Голая лампочка, свисающая с перекрученного провода, еле тлела рубиновым сердечком, то ли собиралась перегореть, то ли с проводкой что-то…
Два шерстяных одеяла, сложены вчетверо, одно, коричневое с бежевыми полосками, сверху, другое, красное с бежевыми цветочками, под ним, вроде, лежат немножко не там, где он помнил. Вроде бы. И примяты посредине, как если бы кто-то легкий сидел на них, а потом быстро и легко встал и ушел.
Он присел на корточки и потрогал одеяло, словно оно еще могло хранить тепло того, кто легко встал и быстро ушел.
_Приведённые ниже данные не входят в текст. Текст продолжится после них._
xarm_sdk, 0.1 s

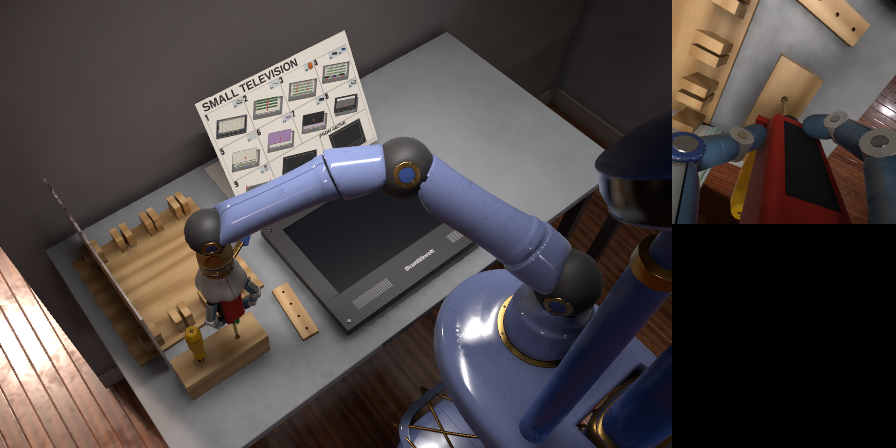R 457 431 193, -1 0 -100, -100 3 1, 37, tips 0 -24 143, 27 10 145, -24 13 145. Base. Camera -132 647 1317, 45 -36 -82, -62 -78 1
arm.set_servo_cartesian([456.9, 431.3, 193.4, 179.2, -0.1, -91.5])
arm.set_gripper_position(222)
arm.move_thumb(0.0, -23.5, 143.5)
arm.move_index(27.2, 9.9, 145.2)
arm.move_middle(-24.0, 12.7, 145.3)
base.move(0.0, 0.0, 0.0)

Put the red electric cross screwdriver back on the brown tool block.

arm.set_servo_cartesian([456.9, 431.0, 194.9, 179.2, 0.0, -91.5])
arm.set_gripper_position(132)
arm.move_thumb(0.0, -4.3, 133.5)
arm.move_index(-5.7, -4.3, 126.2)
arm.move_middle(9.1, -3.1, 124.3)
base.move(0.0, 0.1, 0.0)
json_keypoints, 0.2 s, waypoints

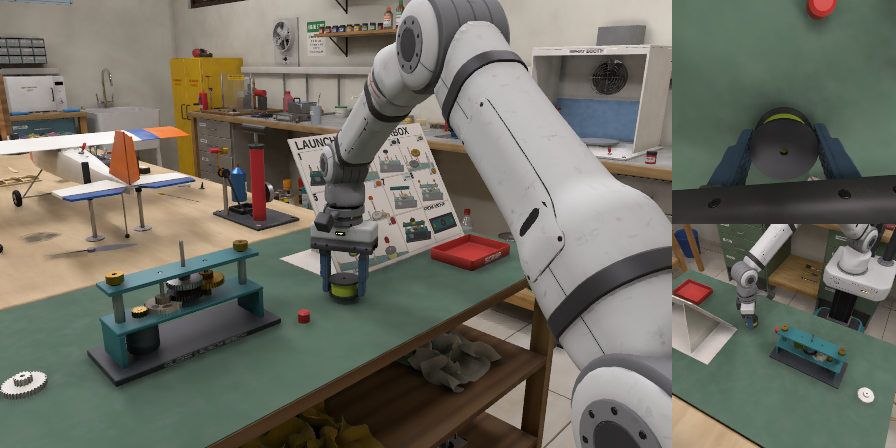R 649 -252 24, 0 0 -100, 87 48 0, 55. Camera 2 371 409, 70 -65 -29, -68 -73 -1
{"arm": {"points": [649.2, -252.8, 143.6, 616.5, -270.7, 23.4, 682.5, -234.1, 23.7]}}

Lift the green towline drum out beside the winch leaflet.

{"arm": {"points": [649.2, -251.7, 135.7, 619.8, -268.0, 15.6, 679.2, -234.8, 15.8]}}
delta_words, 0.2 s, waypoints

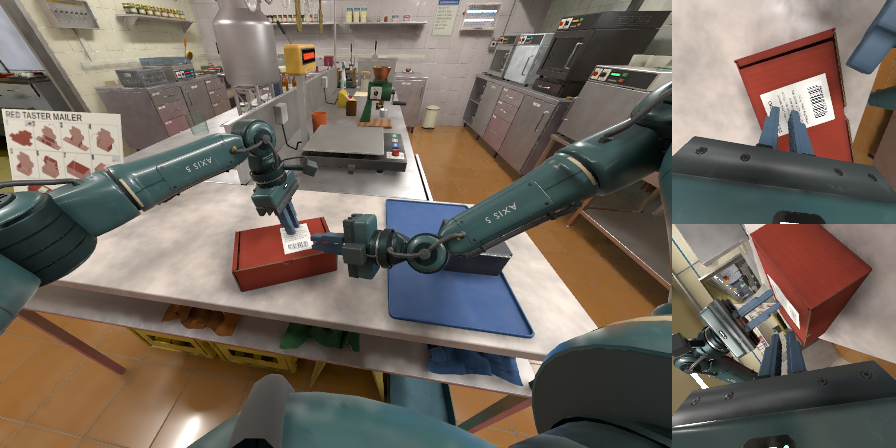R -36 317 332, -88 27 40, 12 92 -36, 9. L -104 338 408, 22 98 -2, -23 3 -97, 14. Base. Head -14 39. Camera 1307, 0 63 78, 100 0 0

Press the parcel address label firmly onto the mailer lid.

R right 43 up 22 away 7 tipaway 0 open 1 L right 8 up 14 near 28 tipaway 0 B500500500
Шерстяное одеяло и правда было теплым, шерстяные всегда теплые. Под завернувшимся уголком того, что сверху, и выпрямленным уголком того, что снизу, белело.
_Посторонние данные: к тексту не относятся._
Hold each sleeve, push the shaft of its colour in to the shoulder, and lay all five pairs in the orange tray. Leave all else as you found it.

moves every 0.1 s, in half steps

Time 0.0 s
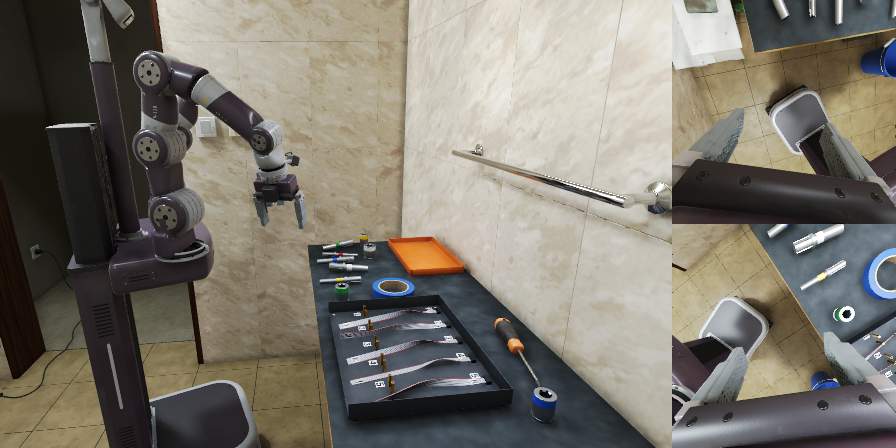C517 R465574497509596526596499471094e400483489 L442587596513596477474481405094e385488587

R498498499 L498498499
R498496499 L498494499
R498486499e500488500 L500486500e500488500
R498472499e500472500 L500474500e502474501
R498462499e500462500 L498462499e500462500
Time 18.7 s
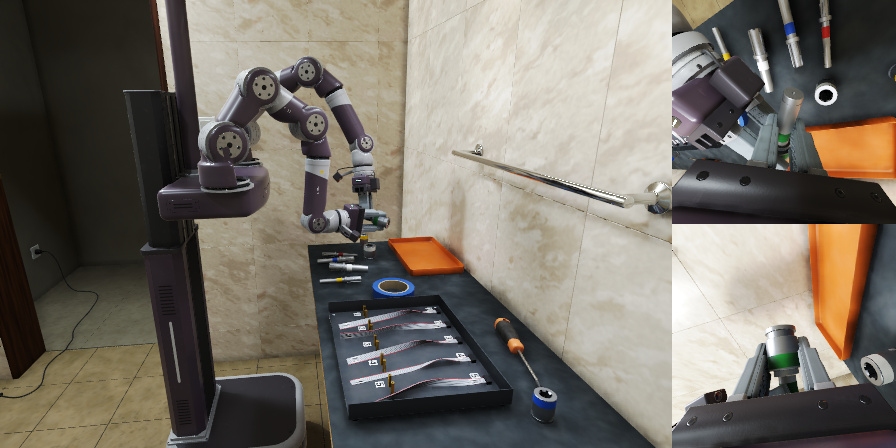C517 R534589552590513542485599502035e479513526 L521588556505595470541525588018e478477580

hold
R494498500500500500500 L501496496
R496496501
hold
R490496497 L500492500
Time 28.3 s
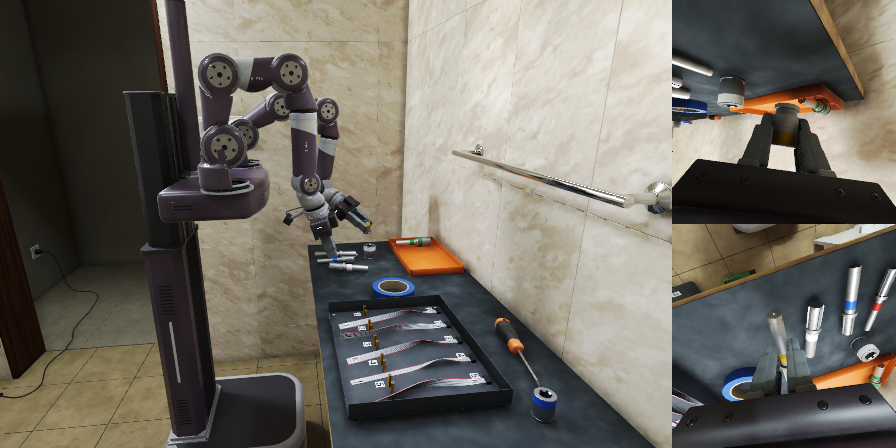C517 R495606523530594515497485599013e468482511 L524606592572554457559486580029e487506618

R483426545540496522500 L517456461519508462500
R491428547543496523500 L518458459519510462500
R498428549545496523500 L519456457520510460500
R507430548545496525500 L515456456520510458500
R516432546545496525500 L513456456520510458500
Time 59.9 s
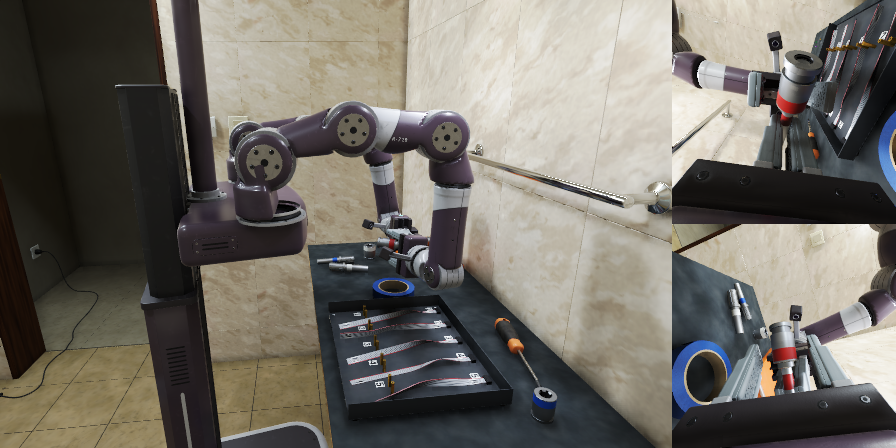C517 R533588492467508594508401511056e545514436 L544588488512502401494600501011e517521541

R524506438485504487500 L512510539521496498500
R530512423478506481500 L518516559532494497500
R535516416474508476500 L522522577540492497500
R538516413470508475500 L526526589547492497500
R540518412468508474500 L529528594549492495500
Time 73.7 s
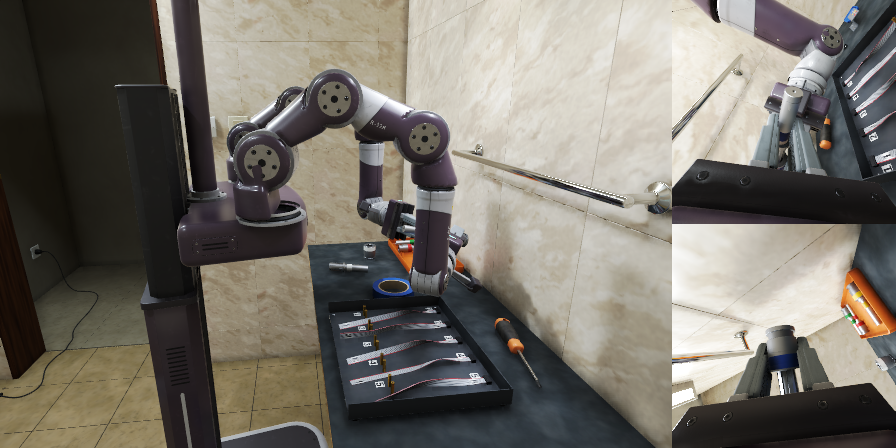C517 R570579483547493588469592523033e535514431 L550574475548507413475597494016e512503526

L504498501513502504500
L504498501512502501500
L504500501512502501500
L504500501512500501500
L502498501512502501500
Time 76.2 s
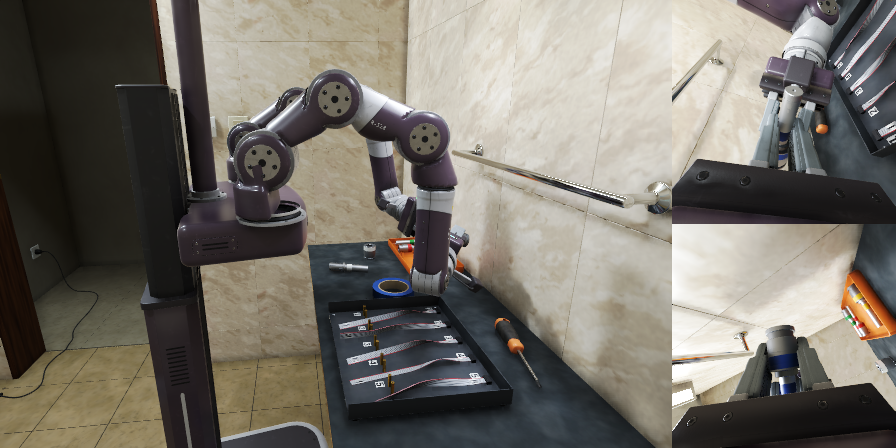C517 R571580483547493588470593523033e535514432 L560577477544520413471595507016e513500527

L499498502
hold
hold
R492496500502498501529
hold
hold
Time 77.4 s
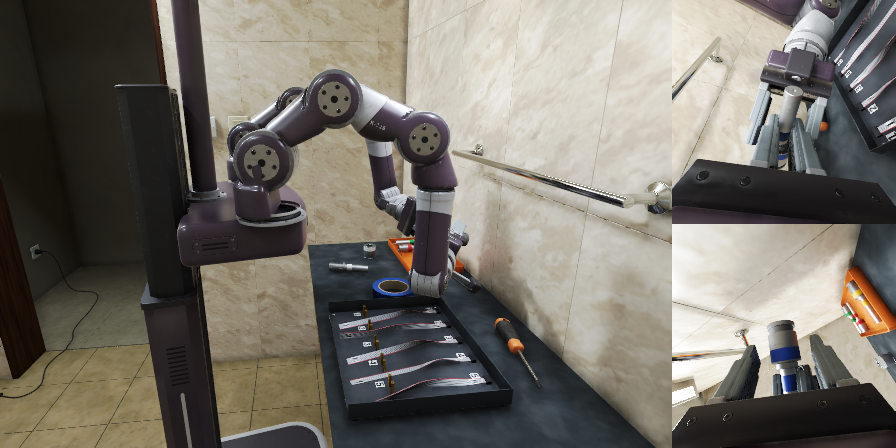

На выдранном из тетради листочке в клеточку цветными фломастерами была изображена страшная оскалившаяся баба с окровавленным ножом. Маленькая пушистая (очень маленькая и очень пушистая) мертвая кошка лежала у широко расставленных, носками наружу, ног в огромных ботинках. За спиной у страшной бабы лепестками расцветали языки пламени. В самой их сердцевине чернел дом с двумя косыми окошками.
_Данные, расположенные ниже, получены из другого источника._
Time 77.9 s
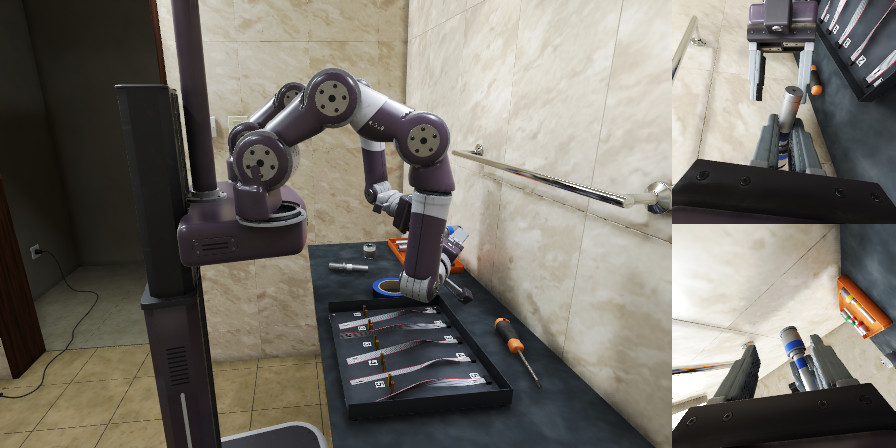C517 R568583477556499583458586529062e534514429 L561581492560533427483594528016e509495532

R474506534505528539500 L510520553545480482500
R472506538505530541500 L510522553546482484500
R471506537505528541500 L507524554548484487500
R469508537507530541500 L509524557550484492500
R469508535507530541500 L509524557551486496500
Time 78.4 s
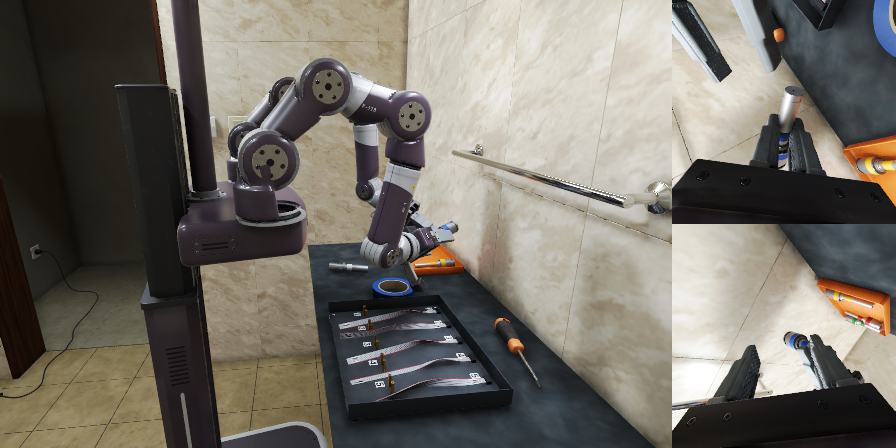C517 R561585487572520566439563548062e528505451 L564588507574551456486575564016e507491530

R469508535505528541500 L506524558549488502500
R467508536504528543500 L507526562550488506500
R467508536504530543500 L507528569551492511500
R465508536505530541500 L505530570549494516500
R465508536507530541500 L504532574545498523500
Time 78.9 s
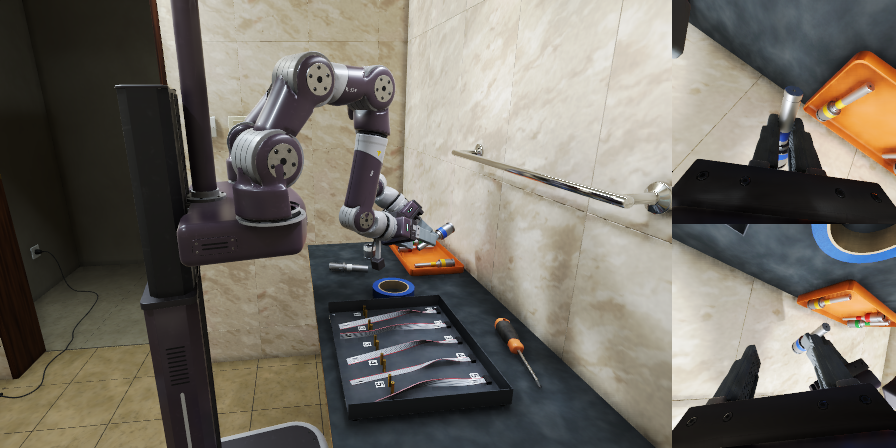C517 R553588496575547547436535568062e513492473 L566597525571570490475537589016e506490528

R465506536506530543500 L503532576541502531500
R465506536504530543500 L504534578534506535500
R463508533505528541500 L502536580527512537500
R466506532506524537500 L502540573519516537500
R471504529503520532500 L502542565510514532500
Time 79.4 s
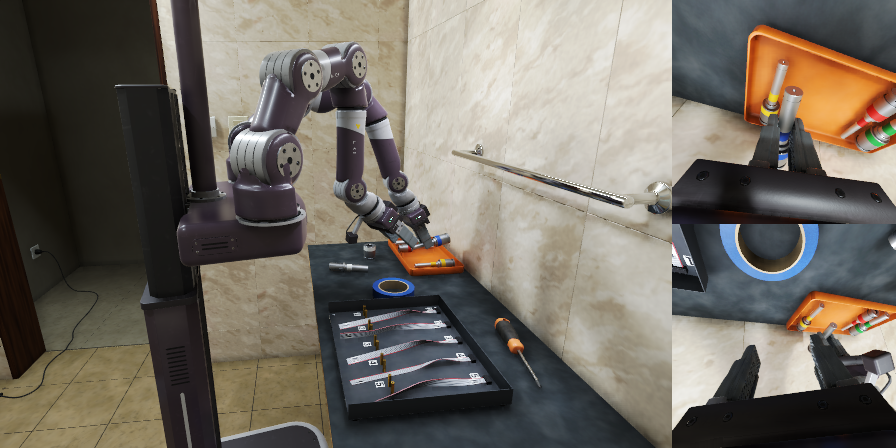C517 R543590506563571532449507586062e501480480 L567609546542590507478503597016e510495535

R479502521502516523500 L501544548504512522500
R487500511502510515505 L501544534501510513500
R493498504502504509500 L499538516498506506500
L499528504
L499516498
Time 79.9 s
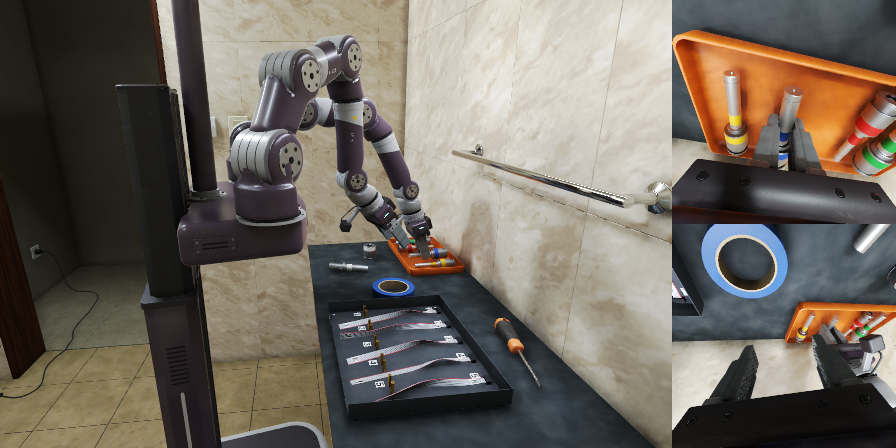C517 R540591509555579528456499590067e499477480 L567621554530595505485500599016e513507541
Тихо тикало невидимое насекомое. Пильщик? Древоточец?
Скатав одеяла, неловко спустился с лестницы. Одеяла кололись.
Джулька так и сидела, обхватив колени руками и уставившись в темное окно. Это ему не понравилось.
— Хочешь зажечь печку? — великодушно разрешил он, — валяй. Только окно открой.
— Нет, — Джулька мотнула рыжей головой, — она опять прилетит.
— Я поставлю завтра сетку на раму. Правда. У Ваньки должна остаться еще сетка, — соврал он, — я видел.
— Тогда почему он тебе сразу не дал?
— Ну… может, думал, у нас есть. Ты погоди, я сейчас.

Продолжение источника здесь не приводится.